Réclamation de droits d’auteur
SAFAROV v. AZERBAIJAN
Dans une décision en date du 1er septembre 2022 [Safarov c. Azerbaïdjan], la Cour européenne des droits de l’homme (CEDH) a jugé que l’application illégale et arbitraire de la loi sur la propriété intellectuelle dans les litiges entre individus/parties privées constitue une violation de l’Article 1 du Protocole n° 1 de la Convention européenne des droits de l’homme (CEDH).
M. Rafig Firuz oglu Safarov (le requérant) est l’auteur du livre « Changements dans la composition ethnique du peuple du gouvernorat d’Irevan aux XIXe et XXe siècles », publié en version physique en 2009. Un an plus tard, en 2010, l’Union publique Irali, une organisation à but non lucratif, a publié le livre sous forme électronique sur son site web.
À la demande du requérant, le livre a été retiré du site web; cependant, il avait été téléchargé 417 fois. Le requérant a revendiqué devant les tribunaux nationaux d’Azerbaïdjan une indemnisation pour préjudice matériel et moral, soutenant que l’Irali Public Union avait reproduit et publié une version électronique de son livre sans autorisation, violant ainsi la loi nationale sur les droits d’auteur et les droits connexes.

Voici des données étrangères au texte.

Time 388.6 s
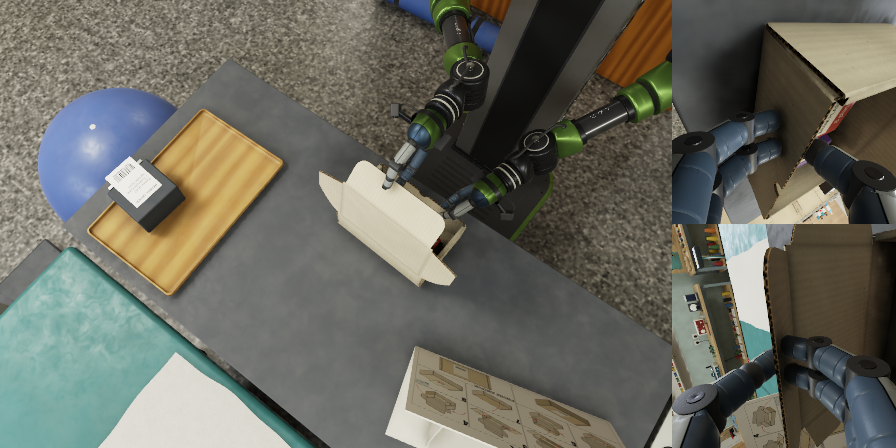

Après avoir épuisé les instances nationales qui ont rejeté les demandes soulevées, le demandeur a fait appel de la décision de la Cour suprême devant la Cour EDH. Bien que l’Irali Public Union n’ait aucun intérêt économique à publier le livre en ligne, le requérant a fait valoir que ses droits d’auteur avaient été violés et que le gouvernement de l’Azerbaïdjan avait violé l’article 1 du Protocole n° 1. 1 de la CEDH. Le gouvernement azerbaïdjanais a fait valoir que l’Irani Public Union avait publié le livre à des fins d’information et non commerciales uniquement et que le demandeur n’avait pas démontré qu’il avait subi un préjudice.

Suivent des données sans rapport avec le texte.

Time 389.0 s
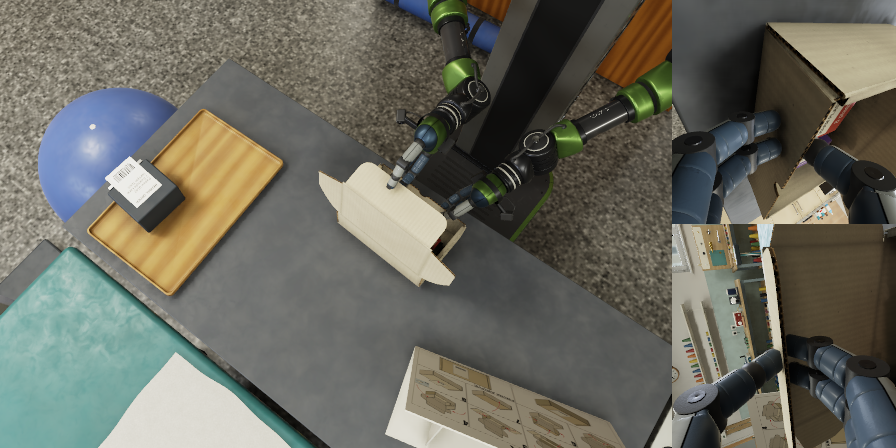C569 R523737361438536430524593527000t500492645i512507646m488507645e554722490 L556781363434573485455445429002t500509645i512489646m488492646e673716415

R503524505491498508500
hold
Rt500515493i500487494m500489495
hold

La Cour européenne des droits de l’hommea souligné que :
(1) La protection des droits dérivés de la propriété intellectuelle, y compris le droit d’auteur, entre dans le champ d’application de l’article 1 du Protocole n° 1. 1 de la CEDH ;
(2) Dans les litiges entre parties privées, l’État a l’obligation positive de protéger le droit de propriété (intellectuelle) – (dans le cas présent, le requérant n’alléguait pas que les droits d’auteur n’étaient pas suffisamment protégés par la loi nationale, mais que l’application de la loi existante par les tribunaux nationaux était illégale et arbitraire).
(3) Les tribunaux nationaux ont rejeté les prétentions du requérant sur la base de plusieurs exceptions légales prévues dans la loi sur les droits d’auteur et les droits connexes, plus précisément :
- La reproduction (partielle) d’œuvres publiées à des fins personnelles par une personne physique est autorisée, sans nécessiter l’autorisation de l’auteur ni le paiement d’une rémunération : dans le cas présent, l’Irali Public Union était une personne morale et n’avait pas utilisé le livre exclusivement à des fins personnelles, mais l’avait publié pour un certain nombre de lecteurs.

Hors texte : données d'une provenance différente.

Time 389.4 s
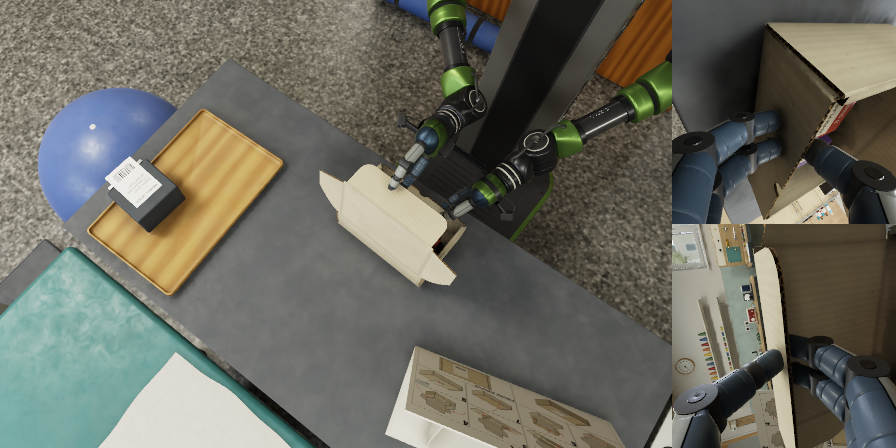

- Les bibliothèques, les archives et les institutions éducatives peuvent reproduire des œuvres sans l’autorisation de l’auteur, dans certains cas spécifiques : dans le cas présent, premièrement, la Cour suprême ne précisait pas pourquoi le site web de l’Irali Public Union pouvait être considéré comme une « bibliothèque » et deuxièmement, même si cela avait été justifié, il n’était pas argumenté si l’Irali Public Union était inclus dans l’une des catégories pour lesquelles la reproduction de l’œuvre sans autorisation était autorisée.
- L’application de la règle de l’épuisement du droit de distribution : cette règle fait référence aux exemplaires physiques et, dans le cas présent, l’auteur n’avait pas autorisé la reproduction du livre sous forme électronique, mais seulement sous forme physique. Par conséquent, la règle de l’épuisement ne justifiait pas la reproduction du livre dans un nouveau format, électronique ou la publication en ligne sans le consentement de l’auteur.
En conclusion, la Cour européenne des droits de l’homme a décidé que les tribunaux nationaux avaient échoué à justifier leurs décisions, ainsi qu’à garantir la protection positive requise par l’Article 1 du Protocole n° 1 de la CEDH. Cependant, la Cour européenne des droits de l’homme n’a pas accordé la compensation demandée par le requérant, d’un montant de 128 286 euros, pour le préjudice matériel et moral, mais a accordé une compensation de 5000 euros.
*La règle de l’épuisement du droit de distribution implique qu’avec la vente des biens (œuvres) sur un marché spécifique par l’auteur lui-même ou avec son consentement, ce dernier ne peut pas interdire la revente des biens (œuvres) par d’autres.